As well as the physical and mental health concerns surrounding this final unlocking, Jessica is sad about the prospect of lockdown’s positive changes being reversed. “A lot of things became more accessible due to being offered online,” she tells Dazed. “Plays that I previously wouldn’t have been able to watch due to the theatre not being wheelchair accessible were now available to view from the comfort of my bed. Doctors I wouldn’t have been able to travel to see were now offering telemedicine, meaning I could get the best possible care and not be limited by where I live or how able I am to travel. Even things like virtual bra fittings have been a blessing.”

“A lot of these services are being removed now that non-disabled people don’t need them anymore,” Jessica continues, “and previously weren’t offered at all despite disabled people begging for them. I found it difficult to watch students get awarded GCSEs and A-levels based on mock exams and teacher assessments when I was told this was ‘not possible’ and ‘would set an unfair precedent’. Maybe if the precedent of making accommodations for disabled people had been set, the world would have adapted much quicker to the pandemic.”

Jessica says she’ll also miss the camaraderie of lockdown. “When you’re confined to your home through illness, the world carries on as normal, which can feel very isolating. But with the pandemic, everyone was going through variations of the same experience, so there was a sense of togetherness and solidarity that is harder to find when you’re ill.”

“The last 18 months have put a huge toll on a large number of people, and it’s not just easy to go back to ‘normal’” – Sam

When it comes to learning from the pandemic, particularly when it comes to the treatment of and discussion about disabled people and those with chronic illnesses, Jessica hopes that “people have learned that health is not something to take for granted”, that “people learn how life-changing accommodations and accessibility are”, and that “people recognise how serious and life-destroying post-viral illnesses can be”.

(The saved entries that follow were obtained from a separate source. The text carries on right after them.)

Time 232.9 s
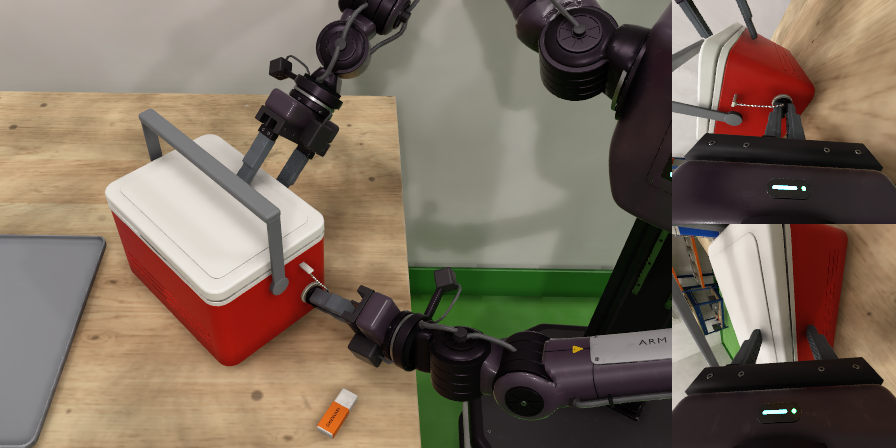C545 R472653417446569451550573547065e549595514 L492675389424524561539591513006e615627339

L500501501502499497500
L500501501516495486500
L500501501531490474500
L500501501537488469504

Mary doesn’t have quite so much hope in “non-disabled people growing and learning”. “Disabled people still aren’t hired to tell their stories,” she says, “everything is told through the lens of non-disabled people and what they find palatable and interesting. Our experience of the pandemic will be sanitised, forgotten, or actively erased because it is inconvenient and depressing.” She believes that ‘Freedom Day’ is an example of “how much contempt our society and leadership have for us”.

While many will be excited to return to ‘normality’ – a capitalist system that was deeply flawed pre-pandemic, and hasn’t shown any signs of changing – countless others will be dreading today and the imminent future. Sam calls for empathy when it comes to what others feel comfortable with – many will continue to wear masks and socially distance in public spaces, and many will be forced to carry on shielding, especially as COVID cases skyrocket. “The last 18 months have put a huge toll on a large number of people,” states Sam, “and it’s not just easy to go back to ‘normal’.”

One thing’s for certain, says Izzy: “We need to take care of each other, because the government sure as hell won’t take care of us.”